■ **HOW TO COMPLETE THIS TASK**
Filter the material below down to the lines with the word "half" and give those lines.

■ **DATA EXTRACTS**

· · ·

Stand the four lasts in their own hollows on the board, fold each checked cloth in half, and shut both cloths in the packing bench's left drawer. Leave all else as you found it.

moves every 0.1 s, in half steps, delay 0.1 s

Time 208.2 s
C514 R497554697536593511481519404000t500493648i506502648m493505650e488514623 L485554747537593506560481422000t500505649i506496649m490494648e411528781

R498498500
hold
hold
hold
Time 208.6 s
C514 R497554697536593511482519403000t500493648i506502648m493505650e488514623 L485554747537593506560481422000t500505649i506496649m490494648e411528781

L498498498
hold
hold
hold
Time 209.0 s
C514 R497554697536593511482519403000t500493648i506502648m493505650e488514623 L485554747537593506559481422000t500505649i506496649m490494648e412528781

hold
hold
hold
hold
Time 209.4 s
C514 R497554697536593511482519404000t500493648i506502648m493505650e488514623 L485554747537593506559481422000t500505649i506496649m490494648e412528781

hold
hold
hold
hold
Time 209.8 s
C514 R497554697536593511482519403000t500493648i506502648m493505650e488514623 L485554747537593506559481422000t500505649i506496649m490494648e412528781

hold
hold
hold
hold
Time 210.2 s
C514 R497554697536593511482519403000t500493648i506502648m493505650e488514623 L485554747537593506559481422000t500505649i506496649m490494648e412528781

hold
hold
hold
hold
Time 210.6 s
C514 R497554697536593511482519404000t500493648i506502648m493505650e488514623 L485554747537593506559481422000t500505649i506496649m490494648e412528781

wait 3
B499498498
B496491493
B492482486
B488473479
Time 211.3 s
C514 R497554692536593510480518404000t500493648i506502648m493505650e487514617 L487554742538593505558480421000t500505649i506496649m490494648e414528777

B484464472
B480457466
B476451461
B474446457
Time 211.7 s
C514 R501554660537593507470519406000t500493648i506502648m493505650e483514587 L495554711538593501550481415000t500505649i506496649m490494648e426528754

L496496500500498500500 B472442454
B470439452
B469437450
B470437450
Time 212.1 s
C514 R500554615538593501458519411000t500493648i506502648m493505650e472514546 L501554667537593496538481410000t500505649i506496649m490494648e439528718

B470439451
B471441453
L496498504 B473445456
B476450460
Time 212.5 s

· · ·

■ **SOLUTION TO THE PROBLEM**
Stand the four lasts in their own hollows on the board, fold each checked cloth in half, and shut both cloths in the packing bench's left drawer. Leave all else as you found it.
moves every 0.1 s, in half steps, delay 0.1 s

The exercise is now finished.